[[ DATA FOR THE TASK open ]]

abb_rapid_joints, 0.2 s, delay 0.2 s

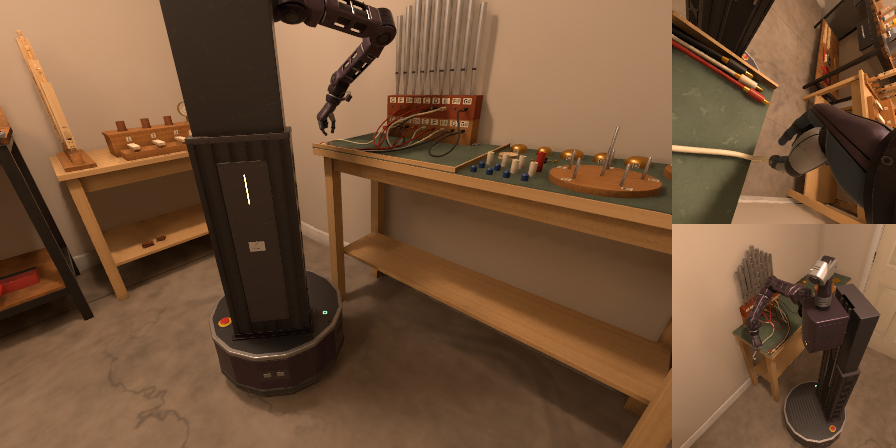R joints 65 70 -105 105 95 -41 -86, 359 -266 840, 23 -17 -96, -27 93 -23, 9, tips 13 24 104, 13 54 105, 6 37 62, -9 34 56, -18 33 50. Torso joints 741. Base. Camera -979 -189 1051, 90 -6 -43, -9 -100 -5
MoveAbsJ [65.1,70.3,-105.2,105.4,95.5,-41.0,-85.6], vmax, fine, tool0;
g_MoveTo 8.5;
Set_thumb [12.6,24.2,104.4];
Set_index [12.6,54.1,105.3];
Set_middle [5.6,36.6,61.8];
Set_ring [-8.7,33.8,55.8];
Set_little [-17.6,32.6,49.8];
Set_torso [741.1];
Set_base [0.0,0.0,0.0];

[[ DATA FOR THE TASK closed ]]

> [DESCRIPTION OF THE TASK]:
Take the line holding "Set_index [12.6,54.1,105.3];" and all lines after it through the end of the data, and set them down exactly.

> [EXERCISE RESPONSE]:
Set_index [12.6,54.1,105.3];
Set_middle [5.6,36.6,61.8];
Set_ring [-8.7,33.8,55.8];
Set_little [-17.6,32.6,49.8];
Set_torso [741.1];
Set_base [0.0,0.0,0.0];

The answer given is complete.